The expectations around femininity formed a trap of contradictions. If she presented as very feminine, she was accused of being a caricature or “inauthentic,” as though femininity were unnatural. But if she wasn't feminine enough, she was told she wasn’t “a real woman.” Popular culture, television, movies, politics, fashion, constantly projected messages about what womanhood should look like. In one of the most memorable lines of her speech, Sarah said she had finally escaped the closet “only to find myself stuck in the kitchen,” highlighting the irony of being liberated from one stereotype only to be confined by another. This realization led her to a broader insight: the forces that attempted to deny her womanhood were the same forces that sought to restrict everyone. “Those are the same forces that say there’s only one way to love, only one way to live, only one way to act, only one way to dress, only one role to play.” This connection is central to her argument. Sexism, homophobia, and transphobia are fundamentally intertwined. All stem from the same belief that the gender assigned at birth should determine the course of a life, dictating how people should behave, whom they should love, and what roles they should be allowed to occupy. “LGBT equality is gender equality, and gender equality is LGBT equality,” she declared, framing the struggle as a unified movement rather than a collection of isolated causes.
 
Sarah ended her talk with a hopeful vision: a world where every child can grow up knowing they can be successful, independent, gay, trans, feminine, masculine, or any combination thereof, and still be respected. She emphasized that dreams and identities do not have to be mutually exclusive, and that fighting sexism, homophobia, transphobia, along with racism and ableism, creates a stronger, more inclusive society.
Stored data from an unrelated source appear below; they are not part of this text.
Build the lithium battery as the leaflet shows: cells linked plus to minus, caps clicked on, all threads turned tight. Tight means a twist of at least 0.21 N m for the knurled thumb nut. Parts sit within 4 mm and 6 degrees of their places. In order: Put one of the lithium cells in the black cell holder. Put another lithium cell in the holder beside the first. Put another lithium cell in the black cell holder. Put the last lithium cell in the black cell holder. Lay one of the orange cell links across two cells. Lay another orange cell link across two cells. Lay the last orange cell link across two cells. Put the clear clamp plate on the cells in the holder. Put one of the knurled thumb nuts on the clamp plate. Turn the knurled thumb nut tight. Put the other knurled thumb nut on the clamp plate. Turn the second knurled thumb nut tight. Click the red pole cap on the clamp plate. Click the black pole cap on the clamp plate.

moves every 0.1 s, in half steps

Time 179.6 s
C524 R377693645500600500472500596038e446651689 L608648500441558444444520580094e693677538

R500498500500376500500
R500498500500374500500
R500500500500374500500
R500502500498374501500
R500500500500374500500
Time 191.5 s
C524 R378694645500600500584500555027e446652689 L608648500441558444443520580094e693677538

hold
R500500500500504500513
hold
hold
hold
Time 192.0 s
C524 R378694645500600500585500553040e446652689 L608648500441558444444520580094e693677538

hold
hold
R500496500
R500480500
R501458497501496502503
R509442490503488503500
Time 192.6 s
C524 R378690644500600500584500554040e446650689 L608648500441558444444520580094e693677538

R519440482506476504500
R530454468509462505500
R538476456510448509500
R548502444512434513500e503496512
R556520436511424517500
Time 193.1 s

Her closing message underscored a simple but powerful truth: that all children deserve to grow up believing they can be themselves and still be seen and valued as equal human beings. Looking back from 2025, the speech stands as an early blueprint for the political leader Sarah McBride would become. Just months after this TEDx appearance, she would address the Democratic National Convention as the first openly transgender person to speak at a major party convention. In 2018 she published her acclaimed memoir, Tomorrow Will Be Different, with a foreword by Joe Biden, a man whose views on transgender issues she helped shape. By 2020 she made history as the first openly transgender state senator, and by 2025 she would become the first openly transgender member of the United States Congress.
 
Her TEDx talk captures the essence of what would define her later career: personal vulnerability woven with political clarity, humor used to expose injustice, and an unshakable belief in a world where authenticity is not an act of bravery but a basic right. Her young self on that 2016 stage had no idea of the groundbreaking milestones ahead, yet her words formed the foundation of a lifetime dedicated to expanding the horizon of what is possible for transgender people, and for everyone whose identity has ever been constrained by the expectations assigned at birth.